И что бурлило в Мартосе эти дни – вдруг иссякло. Из прута стального он стал тростинкой. Сказано – и покидал свой корпус, и ехал, куда велят.
А уже смеркалось. Разослали приказ. (В 1-й корпус – капитана: наступать немедленно на Найденбург. А 6-му, что ж, 6-му удерживаться… во что бы то… А непришедший 13-й? Теперь становился от Мартоса независим). Вот готовы были и штабные. Убеждали они командующего ехать в Янув. Самсонов: только к Найденбургу.
Сегодня утром невыносимый, сейчас манил этот город, хотя б и погибнуть у его стен.

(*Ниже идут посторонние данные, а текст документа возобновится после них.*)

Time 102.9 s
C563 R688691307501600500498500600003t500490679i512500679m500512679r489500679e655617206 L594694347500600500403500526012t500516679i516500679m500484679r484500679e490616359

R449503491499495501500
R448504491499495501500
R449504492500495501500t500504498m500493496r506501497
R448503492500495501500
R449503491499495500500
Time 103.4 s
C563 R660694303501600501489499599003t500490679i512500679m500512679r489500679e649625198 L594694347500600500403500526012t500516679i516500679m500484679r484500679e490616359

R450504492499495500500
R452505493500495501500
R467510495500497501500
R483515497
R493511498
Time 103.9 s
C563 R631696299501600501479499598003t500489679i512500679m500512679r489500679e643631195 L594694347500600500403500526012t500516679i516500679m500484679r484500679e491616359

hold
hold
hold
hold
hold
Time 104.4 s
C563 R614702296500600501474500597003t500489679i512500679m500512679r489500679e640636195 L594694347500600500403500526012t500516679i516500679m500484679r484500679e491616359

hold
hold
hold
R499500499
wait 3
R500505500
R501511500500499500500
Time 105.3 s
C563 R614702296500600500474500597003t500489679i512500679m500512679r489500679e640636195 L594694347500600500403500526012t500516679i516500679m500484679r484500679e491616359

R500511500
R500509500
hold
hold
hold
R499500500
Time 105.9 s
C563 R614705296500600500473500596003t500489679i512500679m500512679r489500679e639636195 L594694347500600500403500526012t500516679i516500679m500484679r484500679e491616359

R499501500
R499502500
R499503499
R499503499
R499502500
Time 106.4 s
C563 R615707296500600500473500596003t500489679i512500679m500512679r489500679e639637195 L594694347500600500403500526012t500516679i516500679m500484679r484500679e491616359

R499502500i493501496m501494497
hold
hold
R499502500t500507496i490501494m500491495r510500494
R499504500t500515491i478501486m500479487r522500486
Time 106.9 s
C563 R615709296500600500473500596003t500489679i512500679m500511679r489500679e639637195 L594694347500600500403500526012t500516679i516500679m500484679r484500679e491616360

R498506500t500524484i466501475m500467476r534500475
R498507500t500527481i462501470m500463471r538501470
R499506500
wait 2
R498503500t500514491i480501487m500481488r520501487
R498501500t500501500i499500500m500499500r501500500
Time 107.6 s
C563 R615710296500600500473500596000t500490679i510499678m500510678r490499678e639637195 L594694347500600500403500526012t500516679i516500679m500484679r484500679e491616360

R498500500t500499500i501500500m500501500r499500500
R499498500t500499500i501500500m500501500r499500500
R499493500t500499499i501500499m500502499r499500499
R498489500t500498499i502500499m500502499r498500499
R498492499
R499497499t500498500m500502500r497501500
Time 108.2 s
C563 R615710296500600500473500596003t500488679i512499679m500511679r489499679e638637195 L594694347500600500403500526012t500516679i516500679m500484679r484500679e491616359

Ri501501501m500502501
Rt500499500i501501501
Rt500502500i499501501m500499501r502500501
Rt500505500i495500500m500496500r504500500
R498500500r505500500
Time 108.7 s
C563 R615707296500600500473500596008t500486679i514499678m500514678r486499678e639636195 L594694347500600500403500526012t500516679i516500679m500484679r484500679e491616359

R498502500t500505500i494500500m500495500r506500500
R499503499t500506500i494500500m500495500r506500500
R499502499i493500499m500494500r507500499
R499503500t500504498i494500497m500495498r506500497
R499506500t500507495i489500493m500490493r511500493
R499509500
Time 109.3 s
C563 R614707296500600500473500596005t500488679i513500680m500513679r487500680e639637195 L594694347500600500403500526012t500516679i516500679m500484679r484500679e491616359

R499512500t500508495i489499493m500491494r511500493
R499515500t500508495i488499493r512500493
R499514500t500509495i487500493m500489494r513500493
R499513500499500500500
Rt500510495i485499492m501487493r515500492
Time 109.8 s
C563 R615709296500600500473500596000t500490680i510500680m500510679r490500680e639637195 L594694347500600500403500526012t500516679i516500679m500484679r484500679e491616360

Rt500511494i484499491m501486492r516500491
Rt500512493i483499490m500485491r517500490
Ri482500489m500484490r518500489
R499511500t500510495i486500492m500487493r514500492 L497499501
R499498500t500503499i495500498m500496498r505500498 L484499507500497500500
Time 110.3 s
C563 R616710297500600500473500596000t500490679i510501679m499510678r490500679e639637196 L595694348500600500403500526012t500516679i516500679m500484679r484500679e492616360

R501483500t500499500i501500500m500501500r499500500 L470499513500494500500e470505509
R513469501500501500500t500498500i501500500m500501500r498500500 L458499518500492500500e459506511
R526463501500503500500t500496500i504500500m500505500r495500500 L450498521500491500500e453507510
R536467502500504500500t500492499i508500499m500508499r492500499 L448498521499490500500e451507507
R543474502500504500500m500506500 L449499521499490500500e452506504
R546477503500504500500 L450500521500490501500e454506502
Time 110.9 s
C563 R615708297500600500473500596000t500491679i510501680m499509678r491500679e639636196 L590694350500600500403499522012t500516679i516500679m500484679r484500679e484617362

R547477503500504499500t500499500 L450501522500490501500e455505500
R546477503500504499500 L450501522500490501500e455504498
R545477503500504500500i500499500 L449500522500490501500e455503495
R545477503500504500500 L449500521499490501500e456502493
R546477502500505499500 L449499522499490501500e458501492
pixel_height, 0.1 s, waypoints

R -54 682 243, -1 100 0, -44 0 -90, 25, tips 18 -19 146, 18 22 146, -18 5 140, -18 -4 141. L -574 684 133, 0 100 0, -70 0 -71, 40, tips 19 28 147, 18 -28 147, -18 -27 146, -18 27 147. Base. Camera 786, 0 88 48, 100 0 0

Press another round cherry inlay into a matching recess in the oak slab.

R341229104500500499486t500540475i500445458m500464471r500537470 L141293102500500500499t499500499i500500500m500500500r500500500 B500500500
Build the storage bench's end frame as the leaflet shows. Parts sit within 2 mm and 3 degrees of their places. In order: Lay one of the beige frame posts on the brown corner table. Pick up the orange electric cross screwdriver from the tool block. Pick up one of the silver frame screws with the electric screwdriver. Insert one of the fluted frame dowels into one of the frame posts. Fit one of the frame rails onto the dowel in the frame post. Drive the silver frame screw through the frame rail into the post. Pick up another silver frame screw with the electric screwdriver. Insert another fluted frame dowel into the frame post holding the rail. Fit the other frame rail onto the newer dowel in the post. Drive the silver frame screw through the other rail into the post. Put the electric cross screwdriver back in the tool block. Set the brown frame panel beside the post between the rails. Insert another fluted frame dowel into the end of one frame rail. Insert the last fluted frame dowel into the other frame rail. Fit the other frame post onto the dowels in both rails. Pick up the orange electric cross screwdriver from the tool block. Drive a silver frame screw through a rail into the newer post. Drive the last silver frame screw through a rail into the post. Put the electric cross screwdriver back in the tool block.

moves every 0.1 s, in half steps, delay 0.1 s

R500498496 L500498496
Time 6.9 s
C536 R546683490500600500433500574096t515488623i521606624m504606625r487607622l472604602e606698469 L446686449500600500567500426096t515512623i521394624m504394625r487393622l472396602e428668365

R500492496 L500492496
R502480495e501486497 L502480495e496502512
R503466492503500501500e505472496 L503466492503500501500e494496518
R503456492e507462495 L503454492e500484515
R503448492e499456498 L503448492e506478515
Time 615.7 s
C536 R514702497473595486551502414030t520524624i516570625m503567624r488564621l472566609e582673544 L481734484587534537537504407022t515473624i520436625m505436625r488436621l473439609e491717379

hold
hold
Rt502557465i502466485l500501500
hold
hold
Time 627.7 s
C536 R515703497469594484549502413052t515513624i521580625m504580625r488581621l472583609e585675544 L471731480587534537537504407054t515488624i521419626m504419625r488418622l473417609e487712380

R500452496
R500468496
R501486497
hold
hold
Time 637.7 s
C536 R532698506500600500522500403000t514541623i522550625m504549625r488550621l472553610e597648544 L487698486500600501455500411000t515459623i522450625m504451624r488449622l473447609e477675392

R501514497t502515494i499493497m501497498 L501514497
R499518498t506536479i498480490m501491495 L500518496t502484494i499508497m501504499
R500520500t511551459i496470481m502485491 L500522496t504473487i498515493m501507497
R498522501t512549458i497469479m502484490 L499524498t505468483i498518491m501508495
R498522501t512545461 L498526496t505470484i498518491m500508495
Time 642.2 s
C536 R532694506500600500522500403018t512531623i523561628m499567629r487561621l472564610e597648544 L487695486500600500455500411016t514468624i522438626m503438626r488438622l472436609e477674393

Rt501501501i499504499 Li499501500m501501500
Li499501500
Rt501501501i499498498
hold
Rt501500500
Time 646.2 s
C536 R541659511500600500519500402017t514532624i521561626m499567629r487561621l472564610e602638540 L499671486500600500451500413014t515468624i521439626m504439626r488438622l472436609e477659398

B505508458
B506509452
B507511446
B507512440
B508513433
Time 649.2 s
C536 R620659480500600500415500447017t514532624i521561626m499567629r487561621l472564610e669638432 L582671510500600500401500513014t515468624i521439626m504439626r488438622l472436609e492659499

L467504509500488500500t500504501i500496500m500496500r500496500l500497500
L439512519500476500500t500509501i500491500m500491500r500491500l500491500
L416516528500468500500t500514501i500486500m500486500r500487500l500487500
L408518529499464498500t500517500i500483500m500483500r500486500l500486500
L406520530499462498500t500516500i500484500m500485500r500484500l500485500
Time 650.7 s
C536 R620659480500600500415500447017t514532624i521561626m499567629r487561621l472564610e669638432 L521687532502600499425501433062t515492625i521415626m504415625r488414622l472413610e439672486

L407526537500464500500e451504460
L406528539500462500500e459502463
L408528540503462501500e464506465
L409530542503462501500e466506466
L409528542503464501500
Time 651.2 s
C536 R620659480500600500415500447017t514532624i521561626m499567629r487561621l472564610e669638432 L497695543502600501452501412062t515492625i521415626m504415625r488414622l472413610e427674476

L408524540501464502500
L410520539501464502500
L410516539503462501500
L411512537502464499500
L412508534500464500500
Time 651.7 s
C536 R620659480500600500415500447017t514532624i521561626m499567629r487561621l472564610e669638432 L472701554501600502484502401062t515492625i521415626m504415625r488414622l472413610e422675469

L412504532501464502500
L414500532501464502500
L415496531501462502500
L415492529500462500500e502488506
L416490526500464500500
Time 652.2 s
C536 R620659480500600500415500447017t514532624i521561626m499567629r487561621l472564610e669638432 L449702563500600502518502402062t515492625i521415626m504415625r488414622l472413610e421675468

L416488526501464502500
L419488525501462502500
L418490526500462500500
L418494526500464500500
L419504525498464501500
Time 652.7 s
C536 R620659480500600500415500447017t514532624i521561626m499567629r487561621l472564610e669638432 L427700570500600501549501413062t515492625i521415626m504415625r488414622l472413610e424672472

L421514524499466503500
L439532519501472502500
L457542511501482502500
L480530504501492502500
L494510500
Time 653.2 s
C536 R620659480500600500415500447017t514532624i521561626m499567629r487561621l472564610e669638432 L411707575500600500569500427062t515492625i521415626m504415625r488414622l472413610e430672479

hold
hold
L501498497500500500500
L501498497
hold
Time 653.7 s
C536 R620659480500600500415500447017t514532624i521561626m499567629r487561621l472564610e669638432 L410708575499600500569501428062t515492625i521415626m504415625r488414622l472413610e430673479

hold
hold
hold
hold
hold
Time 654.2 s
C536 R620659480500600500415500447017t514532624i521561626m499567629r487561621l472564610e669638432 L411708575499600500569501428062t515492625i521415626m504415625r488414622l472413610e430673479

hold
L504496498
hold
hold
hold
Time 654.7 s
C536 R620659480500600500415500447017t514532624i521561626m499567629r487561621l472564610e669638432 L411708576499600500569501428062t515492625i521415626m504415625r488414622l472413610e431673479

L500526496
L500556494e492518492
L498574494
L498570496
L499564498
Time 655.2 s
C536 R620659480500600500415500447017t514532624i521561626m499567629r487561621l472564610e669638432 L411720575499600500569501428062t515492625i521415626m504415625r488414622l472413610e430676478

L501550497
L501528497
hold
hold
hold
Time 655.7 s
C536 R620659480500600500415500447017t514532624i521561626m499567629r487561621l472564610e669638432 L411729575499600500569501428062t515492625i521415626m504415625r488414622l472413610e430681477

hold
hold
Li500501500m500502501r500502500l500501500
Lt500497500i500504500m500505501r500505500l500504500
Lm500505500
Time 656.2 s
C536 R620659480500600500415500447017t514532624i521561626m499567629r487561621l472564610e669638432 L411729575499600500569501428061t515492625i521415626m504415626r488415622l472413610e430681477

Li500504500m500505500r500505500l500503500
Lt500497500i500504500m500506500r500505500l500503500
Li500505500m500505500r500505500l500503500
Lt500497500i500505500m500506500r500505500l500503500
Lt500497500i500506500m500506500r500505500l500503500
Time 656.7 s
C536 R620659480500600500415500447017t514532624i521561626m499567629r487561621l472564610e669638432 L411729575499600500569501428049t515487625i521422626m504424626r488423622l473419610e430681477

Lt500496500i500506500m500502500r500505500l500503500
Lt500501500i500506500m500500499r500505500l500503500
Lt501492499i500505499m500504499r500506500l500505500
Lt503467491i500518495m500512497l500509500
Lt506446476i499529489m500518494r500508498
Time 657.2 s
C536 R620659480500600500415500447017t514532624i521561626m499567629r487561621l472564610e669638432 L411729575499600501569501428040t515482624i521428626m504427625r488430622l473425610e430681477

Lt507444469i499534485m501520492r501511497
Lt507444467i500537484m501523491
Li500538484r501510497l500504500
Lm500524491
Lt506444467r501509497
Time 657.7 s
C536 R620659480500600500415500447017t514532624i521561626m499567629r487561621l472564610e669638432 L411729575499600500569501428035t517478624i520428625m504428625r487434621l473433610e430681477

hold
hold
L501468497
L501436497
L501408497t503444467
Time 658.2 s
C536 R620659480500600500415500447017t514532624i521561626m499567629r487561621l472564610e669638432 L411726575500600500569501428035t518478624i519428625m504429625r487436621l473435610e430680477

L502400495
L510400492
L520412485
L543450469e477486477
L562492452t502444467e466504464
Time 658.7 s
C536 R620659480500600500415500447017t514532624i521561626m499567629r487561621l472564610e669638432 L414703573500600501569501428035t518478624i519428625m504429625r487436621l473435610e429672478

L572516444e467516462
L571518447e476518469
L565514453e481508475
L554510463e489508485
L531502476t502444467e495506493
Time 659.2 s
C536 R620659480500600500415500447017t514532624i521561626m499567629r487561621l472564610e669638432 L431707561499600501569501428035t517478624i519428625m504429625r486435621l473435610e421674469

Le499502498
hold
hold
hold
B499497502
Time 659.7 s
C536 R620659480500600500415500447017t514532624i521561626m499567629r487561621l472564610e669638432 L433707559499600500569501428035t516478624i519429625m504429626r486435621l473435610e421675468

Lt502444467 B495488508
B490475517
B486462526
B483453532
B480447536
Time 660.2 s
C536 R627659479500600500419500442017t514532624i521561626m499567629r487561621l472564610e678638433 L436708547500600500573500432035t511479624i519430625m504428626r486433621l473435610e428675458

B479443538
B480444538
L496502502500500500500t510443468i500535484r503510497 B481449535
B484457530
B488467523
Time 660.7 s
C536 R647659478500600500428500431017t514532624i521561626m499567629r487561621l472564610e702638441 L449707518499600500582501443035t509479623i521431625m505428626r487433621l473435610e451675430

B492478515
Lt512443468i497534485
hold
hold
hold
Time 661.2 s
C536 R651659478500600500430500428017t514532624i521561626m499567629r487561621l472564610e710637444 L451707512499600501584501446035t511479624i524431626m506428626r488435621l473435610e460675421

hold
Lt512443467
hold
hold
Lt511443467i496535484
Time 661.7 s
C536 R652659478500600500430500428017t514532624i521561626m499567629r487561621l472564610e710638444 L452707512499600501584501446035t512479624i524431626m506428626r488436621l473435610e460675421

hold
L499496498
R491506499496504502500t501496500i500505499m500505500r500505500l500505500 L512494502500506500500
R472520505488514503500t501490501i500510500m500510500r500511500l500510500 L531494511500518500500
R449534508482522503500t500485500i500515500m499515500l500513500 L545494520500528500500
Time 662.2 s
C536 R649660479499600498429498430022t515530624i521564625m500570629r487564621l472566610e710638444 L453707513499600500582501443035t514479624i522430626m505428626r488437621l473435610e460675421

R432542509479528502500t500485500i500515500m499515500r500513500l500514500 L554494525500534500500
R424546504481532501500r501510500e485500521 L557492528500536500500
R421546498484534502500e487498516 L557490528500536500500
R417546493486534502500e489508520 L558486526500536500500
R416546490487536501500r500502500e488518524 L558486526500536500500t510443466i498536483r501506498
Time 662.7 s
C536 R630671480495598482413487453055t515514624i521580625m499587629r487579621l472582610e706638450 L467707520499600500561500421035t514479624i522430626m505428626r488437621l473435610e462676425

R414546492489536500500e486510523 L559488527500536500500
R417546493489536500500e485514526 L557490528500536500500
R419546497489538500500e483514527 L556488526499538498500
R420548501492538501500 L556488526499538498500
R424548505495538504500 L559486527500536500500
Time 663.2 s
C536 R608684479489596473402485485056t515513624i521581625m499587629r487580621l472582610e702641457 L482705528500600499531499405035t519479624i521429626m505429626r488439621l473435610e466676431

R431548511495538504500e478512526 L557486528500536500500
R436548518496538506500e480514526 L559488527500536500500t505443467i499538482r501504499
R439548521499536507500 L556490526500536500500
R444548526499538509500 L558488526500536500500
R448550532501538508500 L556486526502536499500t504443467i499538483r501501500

Тогда натеснились штабные, что сегодняшняя утренняя дорога уже кружна недостаточно, надо ехать ещё кружней.
Захлопал противник шрапнелями почти над головою штаба, огнистые вспышки уже хорошо виднелись в полутьме. И в Надрау, куда ехать было неминуче, зажёг фугасами два дома. В Надрау застучали пулемёты – кто? по ком? – расколыханная сумятица несчастного дня. При пожарах, видно было перебеганье. Или убеганье?…
Потом стихла стрельба. Никем не тушимые, играли зарева. Днём незаметные, завыли собаки.
День Успения кончился, и вопреки непонятому сну – жив был Самсонов, не умер.
Жив был генерал Самсонов, но не армия его.